I wonder about the all the photons lost in fiber optic installations. What happens to them in their short lives? There must be a creation and an extinction event.
A photon jumps into the glass fiber and travels until it encounters an opto-electric coupler where the photon craps out and is converted to an energized stream of electrons, or maybe it borrows the only real electron in the universe for an instant as it flips across the coupler to the next glass fiber where a new photon is born, only to flare out at the next junction.
My understanding is that photons don't have a life the way we do. They move at the speed of light and thus time does not advance for them. They cannot change between emission and absorption, no matter the distance. Always bends my mind to think about it.
Almost everything you said is correct. Photons do not have a reference frame, so time does not advance because for a photon there is no time coordinate system in the first place. It's not simply that photons don't experience time, it's that time and space don't exist for photons.

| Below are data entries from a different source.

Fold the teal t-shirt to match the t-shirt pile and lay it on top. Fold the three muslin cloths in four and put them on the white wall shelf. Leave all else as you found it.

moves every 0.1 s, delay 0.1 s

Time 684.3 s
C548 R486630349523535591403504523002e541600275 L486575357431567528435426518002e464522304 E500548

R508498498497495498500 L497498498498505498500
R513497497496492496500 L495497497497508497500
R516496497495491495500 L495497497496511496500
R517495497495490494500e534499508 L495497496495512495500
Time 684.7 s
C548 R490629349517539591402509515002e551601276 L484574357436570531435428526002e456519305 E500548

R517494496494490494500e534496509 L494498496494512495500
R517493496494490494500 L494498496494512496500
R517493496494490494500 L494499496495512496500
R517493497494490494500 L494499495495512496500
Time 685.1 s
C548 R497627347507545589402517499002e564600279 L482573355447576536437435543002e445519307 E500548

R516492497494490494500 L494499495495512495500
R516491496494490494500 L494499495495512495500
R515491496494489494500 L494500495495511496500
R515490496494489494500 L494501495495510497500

>They cannot change between emission and absorption, no matter the distance.
From the point of view of a photon, neither time or space exist. They have no reference frame at all. However, from an outside frame of reference that is travelling less than the speed of light, photons do change for example they get red shifted as they move through stronger gravitational fields.
Not to quibble about definitions of what "change" means, but I thought the red shift depended entirely on the relative speed of the emitting and receiving body? A laser beam for example could not be analyzed for its red shift, unless we knew the original frequency, because there would be no spectral absorption pattern to determine the shift. So we cannot tell how far laser light traveled before it reached our sensor.
Not a quibble at all. The redshift I'm referring to is the kind of redshift due to gravity, as opposed what you're describing which is redshift due to the Doppler effect.
I'm trying to come up with a scenario to understand the difference: Say I have a triangle of emitter, receiver, and a large body, all at a fixed distance. And the receiver would see emitted light both directly and bent around the body. The bent light would be red shifted?
> They move at the speed of light and thus time does not advance for them.
Isn't it more accurate to say that photons move at the speed of causality, when the medium is a pure vacuum? Because in some other medium like glass, the speed of light is slower than the speed of causality.
So my follow-up question is: do slower photons (such as those propagating through a fiber-optic strand, or water) then experience the advancement of time?
There is no such thing as slow photons, photons always travel at the speed of light.
When light enters a medium there are two mostly (but not entirely) equal ways to think about what happens, one is to view light as a purely electromagnetic wave that interacts with atoms and causes the atoms to oscillate. This oscillation produces its own electromagnetic wave that interferes with the original wave. The result of this interference will be an electromagnetic wave with the same frequency, same amplitude, and travelling in the same direction as the incoming light but shifted backwards and it's that shift backwards that gives the appearance of light slowing down.
That explanation is pretty good and accounts for almost everything except for the latency of light through a medium.
If that's what you want to model, then it's better to think of light as made up of photons instead of being a wave, and then when photons enter a material they no longer exist as independent particles but through a process of absorption and reemission by electrons in the material become particles called polaritons. Polaritons do have mass and hence travel slower than the speed of light.
Neither of these explanations are perfect, but the full explanation is ridiculously complicated and there's no suitable metaphor for it. If you are interested in knowing the edge latency of light through a medium, then the polariton explanation is appropriate. If you want to know the "bandwidth" explanation of light through a medium, then the wave explanation is appropriate.